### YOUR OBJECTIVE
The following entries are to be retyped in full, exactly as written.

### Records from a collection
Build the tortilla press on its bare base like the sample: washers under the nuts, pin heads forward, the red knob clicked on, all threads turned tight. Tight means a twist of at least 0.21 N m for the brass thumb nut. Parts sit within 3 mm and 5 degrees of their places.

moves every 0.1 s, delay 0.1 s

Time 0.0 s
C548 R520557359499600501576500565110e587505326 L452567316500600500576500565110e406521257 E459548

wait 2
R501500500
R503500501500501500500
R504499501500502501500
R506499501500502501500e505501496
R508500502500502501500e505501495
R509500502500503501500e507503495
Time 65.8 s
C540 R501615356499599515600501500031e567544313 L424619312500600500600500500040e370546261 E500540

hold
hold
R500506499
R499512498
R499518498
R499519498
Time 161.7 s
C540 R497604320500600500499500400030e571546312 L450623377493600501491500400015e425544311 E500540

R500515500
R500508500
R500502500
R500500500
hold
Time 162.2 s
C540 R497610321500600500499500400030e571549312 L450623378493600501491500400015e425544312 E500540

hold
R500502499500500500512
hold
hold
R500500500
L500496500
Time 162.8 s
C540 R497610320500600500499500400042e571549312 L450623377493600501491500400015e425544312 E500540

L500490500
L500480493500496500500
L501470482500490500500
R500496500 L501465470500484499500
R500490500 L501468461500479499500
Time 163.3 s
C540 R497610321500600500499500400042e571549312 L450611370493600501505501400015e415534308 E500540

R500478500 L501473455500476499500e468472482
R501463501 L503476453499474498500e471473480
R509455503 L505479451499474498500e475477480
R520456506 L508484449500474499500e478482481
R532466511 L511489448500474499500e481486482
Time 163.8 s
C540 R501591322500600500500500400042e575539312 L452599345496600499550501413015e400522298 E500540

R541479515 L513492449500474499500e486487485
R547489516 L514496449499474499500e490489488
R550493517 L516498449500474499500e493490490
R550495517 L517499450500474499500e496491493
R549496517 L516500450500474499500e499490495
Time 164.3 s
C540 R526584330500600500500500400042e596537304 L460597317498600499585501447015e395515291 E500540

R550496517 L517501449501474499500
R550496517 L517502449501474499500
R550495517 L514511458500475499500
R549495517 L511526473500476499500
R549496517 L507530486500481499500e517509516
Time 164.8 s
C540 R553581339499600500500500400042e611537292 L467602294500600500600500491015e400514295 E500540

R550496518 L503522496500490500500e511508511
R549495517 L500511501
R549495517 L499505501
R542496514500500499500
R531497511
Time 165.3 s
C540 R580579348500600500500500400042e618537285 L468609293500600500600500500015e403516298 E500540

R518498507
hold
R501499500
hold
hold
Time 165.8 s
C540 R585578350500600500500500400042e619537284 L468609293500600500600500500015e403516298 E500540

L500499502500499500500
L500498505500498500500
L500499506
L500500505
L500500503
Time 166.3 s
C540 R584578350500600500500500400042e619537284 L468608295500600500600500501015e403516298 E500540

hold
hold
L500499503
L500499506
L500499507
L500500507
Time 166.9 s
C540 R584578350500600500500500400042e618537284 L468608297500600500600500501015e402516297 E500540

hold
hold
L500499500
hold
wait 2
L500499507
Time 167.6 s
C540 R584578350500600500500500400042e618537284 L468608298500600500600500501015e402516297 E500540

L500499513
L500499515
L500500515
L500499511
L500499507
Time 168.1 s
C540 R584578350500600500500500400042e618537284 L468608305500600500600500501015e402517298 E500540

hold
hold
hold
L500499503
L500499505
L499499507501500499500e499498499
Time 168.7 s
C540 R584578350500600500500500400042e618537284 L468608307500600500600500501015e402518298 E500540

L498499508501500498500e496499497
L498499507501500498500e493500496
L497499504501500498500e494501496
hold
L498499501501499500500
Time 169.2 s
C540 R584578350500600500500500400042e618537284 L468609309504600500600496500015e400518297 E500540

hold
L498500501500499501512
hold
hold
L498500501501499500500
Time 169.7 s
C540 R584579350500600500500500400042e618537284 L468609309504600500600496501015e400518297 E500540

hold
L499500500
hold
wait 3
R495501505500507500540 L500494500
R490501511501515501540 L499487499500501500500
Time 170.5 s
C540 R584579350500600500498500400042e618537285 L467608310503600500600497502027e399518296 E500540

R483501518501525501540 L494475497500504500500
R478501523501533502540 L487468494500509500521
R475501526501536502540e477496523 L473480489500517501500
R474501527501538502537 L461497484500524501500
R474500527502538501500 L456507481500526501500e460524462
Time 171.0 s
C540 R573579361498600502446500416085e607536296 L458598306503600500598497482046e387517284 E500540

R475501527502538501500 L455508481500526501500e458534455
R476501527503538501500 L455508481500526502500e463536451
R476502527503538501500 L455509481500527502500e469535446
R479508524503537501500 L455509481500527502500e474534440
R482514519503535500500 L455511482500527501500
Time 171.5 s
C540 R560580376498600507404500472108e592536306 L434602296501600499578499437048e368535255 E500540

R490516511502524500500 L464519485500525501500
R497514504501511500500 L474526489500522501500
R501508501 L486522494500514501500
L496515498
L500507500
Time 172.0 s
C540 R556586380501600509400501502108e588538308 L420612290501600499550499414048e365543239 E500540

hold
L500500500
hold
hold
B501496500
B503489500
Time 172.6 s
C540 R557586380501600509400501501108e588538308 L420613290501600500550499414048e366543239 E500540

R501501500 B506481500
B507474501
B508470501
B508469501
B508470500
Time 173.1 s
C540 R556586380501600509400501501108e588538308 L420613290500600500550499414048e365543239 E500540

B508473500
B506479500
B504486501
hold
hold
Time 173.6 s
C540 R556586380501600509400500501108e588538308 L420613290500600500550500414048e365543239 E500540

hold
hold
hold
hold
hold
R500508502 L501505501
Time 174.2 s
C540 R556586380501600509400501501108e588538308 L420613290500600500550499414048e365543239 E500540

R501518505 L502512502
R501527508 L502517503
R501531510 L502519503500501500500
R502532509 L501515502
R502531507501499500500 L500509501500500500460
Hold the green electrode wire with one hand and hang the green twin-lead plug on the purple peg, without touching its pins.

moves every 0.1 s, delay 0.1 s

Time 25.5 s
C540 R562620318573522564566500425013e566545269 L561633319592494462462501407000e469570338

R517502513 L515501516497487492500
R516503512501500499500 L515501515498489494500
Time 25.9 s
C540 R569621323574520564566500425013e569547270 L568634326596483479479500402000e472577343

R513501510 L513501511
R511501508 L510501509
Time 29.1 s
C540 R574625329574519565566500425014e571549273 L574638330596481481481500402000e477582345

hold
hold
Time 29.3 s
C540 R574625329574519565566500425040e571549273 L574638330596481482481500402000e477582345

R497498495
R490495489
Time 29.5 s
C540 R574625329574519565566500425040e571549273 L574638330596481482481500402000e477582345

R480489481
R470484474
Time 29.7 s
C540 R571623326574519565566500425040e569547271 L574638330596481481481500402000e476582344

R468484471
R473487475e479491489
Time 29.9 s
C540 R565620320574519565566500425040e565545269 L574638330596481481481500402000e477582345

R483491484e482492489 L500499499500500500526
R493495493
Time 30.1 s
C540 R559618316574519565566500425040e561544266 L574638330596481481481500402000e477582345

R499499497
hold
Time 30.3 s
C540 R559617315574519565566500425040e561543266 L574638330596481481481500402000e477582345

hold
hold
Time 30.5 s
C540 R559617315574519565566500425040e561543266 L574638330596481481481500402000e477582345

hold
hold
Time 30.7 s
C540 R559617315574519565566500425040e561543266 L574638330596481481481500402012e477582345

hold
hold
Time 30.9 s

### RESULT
Build the tortilla press on its bare base like the sample: washers under the nuts, pin heads forward, the red knob clicked on, all threads turned tight. Tight means a twist of at least 0.21 N m for the brass thumb nut. Parts sit within 3 mm and 5 degrees of their places.

moves every 0.1 s, delay 0.1 s

Time 0.0 s
C548 R520557359499600501576500565110e587505326 L452567316500600500576500565110e406521257 E459548

wait 2
R501500500
R503500501500501500500
R504499501500502501500
R506499501500502501500e505501496
R508500502500502501500e505501495
R509500502500503501500e507503495
Time 65.8 s
C540 R501615356499599515600501500031e567544313 L424619312500600500600500500040e370546261 E500540

hold
hold
R500506499
R499512498
R499518498
R499519498
Time 161.7 s
C540 R497604320500600500499500400030e571546312 L450623377493600501491500400015e425544311 E500540

R500515500
R500508500
R500502500
R500500500
hold
Time 162.2 s
C540 R497610321500600500499500400030e571549312 L450623378493600501491500400015e425544312 E500540

hold
R500502499500500500512
hold
hold
R500500500
L500496500
Time 162.8 s
C540 R497610320500600500499500400042e571549312 L450623377493600501491500400015e425544312 E500540

L500490500
L500480493500496500500
L501470482500490500500
R500496500 L501465470500484499500
R500490500 L501468461500479499500
Time 163.3 s
C540 R497610321500600500499500400042e571549312 L450611370493600501505501400015e415534308 E500540

R500478500 L501473455500476499500e468472482
R501463501 L503476453499474498500e471473480
R509455503 L505479451499474498500e475477480
R520456506 L508484449500474499500e478482481
R532466511 L511489448500474499500e481486482
Time 163.8 s
C540 R501591322500600500500500400042e575539312 L452599345496600499550501413015e400522298 E500540

R541479515 L513492449500474499500e486487485
R547489516 L514496449499474499500e490489488
R550493517 L516498449500474499500e493490490
R550495517 L517499450500474499500e496491493
R549496517 L516500450500474499500e499490495
Time 164.3 s
C540 R526584330500600500500500400042e596537304 L460597317498600499585501447015e395515291 E500540

R550496517 L517501449501474499500
R550496517 L517502449501474499500
R550495517 L514511458500475499500
R549495517 L511526473500476499500
R549496517 L507530486500481499500e517509516
Time 164.8 s
C540 R553581339499600500500500400042e611537292 L467602294500600500600500491015e400514295 E500540

R550496518 L503522496500490500500e511508511
R549495517 L500511501
R549495517 L499505501
R542496514500500499500
R531497511
Time 165.3 s
C540 R580579348500600500500500400042e618537285 L468609293500600500600500500015e403516298 E500540

R518498507
hold
R501499500
hold
hold
Time 165.8 s
C540 R585578350500600500500500400042e619537284 L468609293500600500600500500015e403516298 E500540

L500499502500499500500
L500498505500498500500
L500499506
L500500505
L500500503
Time 166.3 s
C540 R584578350500600500500500400042e619537284 L468608295500600500600500501015e403516298 E500540

hold
hold
L500499503
L500499506
L500499507
L500500507
Time 166.9 s
C540 R584578350500600500500500400042e618537284 L468608297500600500600500501015e402516297 E500540

hold
hold
L500499500
hold
wait 2
L500499507
Time 167.6 s
C540 R584578350500600500500500400042e618537284 L468608298500600500600500501015e402516297 E500540

L500499513
L500499515
L500500515
L500499511
L500499507
Time 168.1 s
C540 R584578350500600500500500400042e618537284 L468608305500600500600500501015e402517298 E500540

hold
hold
hold
L500499503
L500499505
L499499507501500499500e499498499
Time 168.7 s
C540 R584578350500600500500500400042e618537284 L468608307500600500600500501015e402518298 E500540

L498499508501500498500e496499497
L498499507501500498500e493500496
L497499504501500498500e494501496
hold
L498499501501499500500
Time 169.2 s
C540 R584578350500600500500500400042e618537284 L468609309504600500600496500015e400518297 E500540

hold
L498500501500499501512
hold
hold
L498500501501499500500
Time 169.7 s
C540 R584579350500600500500500400042e618537284 L468609309504600500600496501015e400518297 E500540

hold
L499500500
hold
wait 3
R495501505500507500540 L500494500
R490501511501515501540 L499487499500501500500
Time 170.5 s
C540 R584579350500600500498500400042e618537285 L467608310503600500600497502027e399518296 E500540

R483501518501525501540 L494475497500504500500
R478501523501533502540 L487468494500509500521
R475501526501536502540e477496523 L473480489500517501500
R474501527501538502537 L461497484500524501500
R474500527502538501500 L456507481500526501500e460524462
Time 171.0 s
C540 R573579361498600502446500416085e607536296 L458598306503600500598497482046e387517284 E500540

R475501527502538501500 L455508481500526501500e458534455
R476501527503538501500 L455508481500526502500e463536451
R476502527503538501500 L455509481500527502500e469535446
R479508524503537501500 L455509481500527502500e474534440
R482514519503535500500 L455511482500527501500
Time 171.5 s
C540 R560580376498600507404500472108e592536306 L434602296501600499578499437048e368535255 E500540

R490516511502524500500 L464519485500525501500
R497514504501511500500 L474526489500522501500
R501508501 L486522494500514501500
L496515498
L500507500
Time 172.0 s
C540 R556586380501600509400501502108e588538308 L420612290501600499550499414048e365543239 E500540

hold
L500500500
hold
hold
B501496500
B503489500
Time 172.6 s
C540 R557586380501600509400501501108e588538308 L420613290501600500550499414048e366543239 E500540

R501501500 B506481500
B507474501
B508470501
B508469501
B508470500
Time 173.1 s
C540 R556586380501600509400501501108e588538308 L420613290500600500550499414048e365543239 E500540

B508473500
B506479500
B504486501
hold
hold
Time 173.6 s
C540 R556586380501600509400500501108e588538308 L420613290500600500550500414048e365543239 E500540

hold
hold
hold
hold
hold
R500508502 L501505501
Time 174.2 s
C540 R556586380501600509400501501108e588538308 L420613290500600500550499414048e365543239 E500540

R501518505 L502512502
R501527508 L502517503
R501531510 L502519503500501500500
R502532509 L501515502
R502531507501499500500 L500509501500500500460
Hold the green electrode wire with one hand and hang the green twin-lead plug on the purple peg, without touching its pins.

moves every 0.1 s, delay 0.1 s

Time 25.5 s
C540 R562620318573522564566500425013e566545269 L561633319592494462462501407000e469570338

R517502513 L515501516497487492500
R516503512501500499500 L515501515498489494500
Time 25.9 s
C540 R569621323574520564566500425013e569547270 L568634326596483479479500402000e472577343

R513501510 L513501511
R511501508 L510501509
Time 29.1 s
C540 R574625329574519565566500425014e571549273 L574638330596481481481500402000e477582345

hold
hold
Time 29.3 s
C540 R574625329574519565566500425040e571549273 L574638330596481482481500402000e477582345

R497498495
R490495489
Time 29.5 s
C540 R574625329574519565566500425040e571549273 L574638330596481482481500402000e477582345

R480489481
R470484474
Time 29.7 s
C540 R571623326574519565566500425040e569547271 L574638330596481481481500402000e476582344

R468484471
R473487475e479491489
Time 29.9 s
C540 R565620320574519565566500425040e565545269 L574638330596481481481500402000e477582345

R483491484e482492489 L500499499500500500526
R493495493
Time 30.1 s
C540 R559618316574519565566500425040e561544266 L574638330596481481481500402000e477582345

R499499497
hold
Time 30.3 s
C540 R559617315574519565566500425040e561543266 L574638330596481481481500402000e477582345

hold
hold
Time 30.5 s
C540 R559617315574519565566500425040e561543266 L574638330596481481481500402000e477582345

hold
hold
Time 30.7 s
C540 R559617315574519565566500425040e561543266 L574638330596481481481500402012e477582345

hold
hold
Time 30.9 s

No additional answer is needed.